Now, even when you auto-de-obfuscate 'remorse', it will still not be
easy to read I'm afraid.  I had to use all the obvious techniques to
squash the source code to fit into the 5k limit.  (Actually, it was
the 'remorse'ified version that had to fit into 5k - the 'remorse'less
version is only 2.7k.)  I really wish the limit had been 5k LoC!

    * omission of type signatures
    * removal of all non-essential whitespace between identifiers+patterns
    * use of explicit {} and ; to avoid layout whitespace
    * grossly shortened identifier names
    * local re-binding of Prelude names to shorten them
    * import renaming to shorten the module part of a qualified name

Nevertheless, I felt it prudent to retain a /few/ comments in the
source, just so I can remember what each function does.



SPOILER ALERT!
--------------


The technique used by 'remorse' to obfuscate programs is to rename
all the identifiers using a morse-code spelling.  Any alphanumeric
variable name can be replaced in Haskell by a symbolic operator name
surrounded by parentheses.  This includes the argument positions in
function and pattern bindings.  :-)  Each valid alphanumeric character
in an identifier is replaced by its morse code equivalent, in dots
and dashes, with a separating bar between characters.  Thus, 'a' = .-
and 'b' = -... so the identifier ab = (.-|-...)

The full transliteration was found on the web at
    http://www.babbage.demon.co.uk/morseabc.html

The maximal munch rule of Haskell'98 ensures that there is no problem
using operator names that look a little bit like the start of a
comment, e.g --..  The only tricky part is to ensure that ambiguous
parses cannot happen.  Luckily, there are only five ambiguous cases:
each a single-letter identifier:
    e = .    = overlaps with composition
    i = ..   = syntax for numeric ranges
    m = --   = end-of-line comment
    o = ---  = end-of-line comment
    t = -    = overlaps with subtraction
For these few exceptions, we simply append a bar to the morse spelling.

Morse code covers only one case of the alphabetic characters, which we
chose for convenience to be lower-case.  Thus, every upper-case character
needs a special tag, for which we chose a trailing + character.  Valid
Haskell varids also permit underscore _ and prime ' which have no
morse equivalent, so we chose ! and = respectively (allowing some nice
confusion with function/pattern bindings.)
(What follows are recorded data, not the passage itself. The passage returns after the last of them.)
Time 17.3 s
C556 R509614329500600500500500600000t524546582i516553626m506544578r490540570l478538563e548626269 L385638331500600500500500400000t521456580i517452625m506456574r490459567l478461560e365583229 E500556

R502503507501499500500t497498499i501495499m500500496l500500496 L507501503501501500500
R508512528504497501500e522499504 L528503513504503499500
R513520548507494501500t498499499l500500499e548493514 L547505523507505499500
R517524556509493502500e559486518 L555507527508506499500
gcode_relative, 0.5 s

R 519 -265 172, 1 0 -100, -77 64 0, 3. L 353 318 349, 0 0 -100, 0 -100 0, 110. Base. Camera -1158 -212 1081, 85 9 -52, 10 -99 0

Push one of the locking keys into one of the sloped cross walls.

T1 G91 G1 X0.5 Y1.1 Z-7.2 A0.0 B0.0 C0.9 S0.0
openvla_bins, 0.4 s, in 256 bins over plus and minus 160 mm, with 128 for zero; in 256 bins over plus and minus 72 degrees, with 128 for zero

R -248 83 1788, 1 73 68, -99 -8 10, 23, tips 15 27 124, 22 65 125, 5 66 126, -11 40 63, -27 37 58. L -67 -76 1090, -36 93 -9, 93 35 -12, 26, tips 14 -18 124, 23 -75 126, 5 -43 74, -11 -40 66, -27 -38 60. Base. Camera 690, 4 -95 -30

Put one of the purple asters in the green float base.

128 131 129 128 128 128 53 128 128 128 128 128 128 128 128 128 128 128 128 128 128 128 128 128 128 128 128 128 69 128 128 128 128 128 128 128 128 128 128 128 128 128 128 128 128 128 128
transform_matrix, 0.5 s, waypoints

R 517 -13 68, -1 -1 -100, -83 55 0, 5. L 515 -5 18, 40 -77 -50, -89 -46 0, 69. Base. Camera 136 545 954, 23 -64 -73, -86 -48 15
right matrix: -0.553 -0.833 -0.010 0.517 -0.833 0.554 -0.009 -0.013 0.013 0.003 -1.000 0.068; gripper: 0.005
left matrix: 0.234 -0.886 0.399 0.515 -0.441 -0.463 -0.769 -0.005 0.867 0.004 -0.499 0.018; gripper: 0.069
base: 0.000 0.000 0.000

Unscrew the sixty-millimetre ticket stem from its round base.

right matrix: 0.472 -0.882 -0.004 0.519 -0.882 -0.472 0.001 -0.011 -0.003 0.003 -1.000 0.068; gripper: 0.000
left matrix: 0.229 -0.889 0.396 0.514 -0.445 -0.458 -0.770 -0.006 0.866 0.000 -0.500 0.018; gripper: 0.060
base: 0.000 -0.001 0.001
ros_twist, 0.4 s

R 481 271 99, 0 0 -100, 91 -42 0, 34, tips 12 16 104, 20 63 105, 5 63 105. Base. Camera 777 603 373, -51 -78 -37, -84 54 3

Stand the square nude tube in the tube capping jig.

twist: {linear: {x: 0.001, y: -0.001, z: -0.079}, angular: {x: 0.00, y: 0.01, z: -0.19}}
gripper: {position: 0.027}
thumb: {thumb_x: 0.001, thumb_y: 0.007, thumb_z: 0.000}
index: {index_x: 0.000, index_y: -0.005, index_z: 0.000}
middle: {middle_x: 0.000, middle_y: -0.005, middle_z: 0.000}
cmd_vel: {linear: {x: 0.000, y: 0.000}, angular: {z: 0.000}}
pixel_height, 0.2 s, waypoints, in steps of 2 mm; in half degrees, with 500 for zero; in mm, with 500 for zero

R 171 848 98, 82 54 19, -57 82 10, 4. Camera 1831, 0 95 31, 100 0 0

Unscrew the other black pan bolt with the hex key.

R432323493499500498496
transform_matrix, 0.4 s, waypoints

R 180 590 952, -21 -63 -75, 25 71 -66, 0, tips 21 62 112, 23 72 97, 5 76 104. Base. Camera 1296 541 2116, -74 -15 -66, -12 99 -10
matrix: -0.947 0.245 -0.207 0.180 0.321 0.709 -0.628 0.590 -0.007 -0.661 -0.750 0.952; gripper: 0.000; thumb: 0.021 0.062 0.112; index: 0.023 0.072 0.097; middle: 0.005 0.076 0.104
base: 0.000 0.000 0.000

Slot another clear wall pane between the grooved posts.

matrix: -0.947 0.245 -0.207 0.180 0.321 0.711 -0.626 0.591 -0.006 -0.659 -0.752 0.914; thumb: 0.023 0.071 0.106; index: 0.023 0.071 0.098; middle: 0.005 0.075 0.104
Now, another special case.  An ordinary varid can be turned into an
infix varop by enclosing it in backquotes, e.g. `elem`, but we have
already translated the varid into a varop surrounded by parentheses,
so in this case we must rather un-bracket the varop and ensure that
the backquotes are dropped.

One cannot spell keywords or conids (type, constructor, or module
name) in morse code - a conop is not permitted in place of a conid at
all syntactic locations.  What about qualified names?  The choices
here are to translate /all/ modules including imported ones, and
thus the qualified name should be spelled in morse; or to translate
modules stand-alone in which case the qualified names should remain as
they are.  I chose the latter course of action, since translating the
entire Prelude and Libraries would have far exceeded the competition's
5k limit.  :-)

This leads us to the previously-mentioned caveat on the validity of
morse-spelled Haskell programs generated by 'remorse'.  Any imported
function name that is /not/ qualified, will be spelled in morse,
and of course there will be no definition with that spelling.  Thus,
to compile and run a 'remorse'ful program, you must either 'remorse'
the whole import dependency graph including the Prelude and Libraries,
or qualify each import.  As illustrated in 'remorse' itself, you can
get away with qualifying each name only once if you use a local binding
e.g. x = Prelude.lex  becomes (-..-) = Prelude.lex.

Finally, although I tried to cover all the common lexical features
of Haskell, obviously the 5k limit meant I couldn't do an exhaustive
analysis.  The undo-ing of the morse-code spelling is rather brute
force, and is the most likely place for bugs to lurk.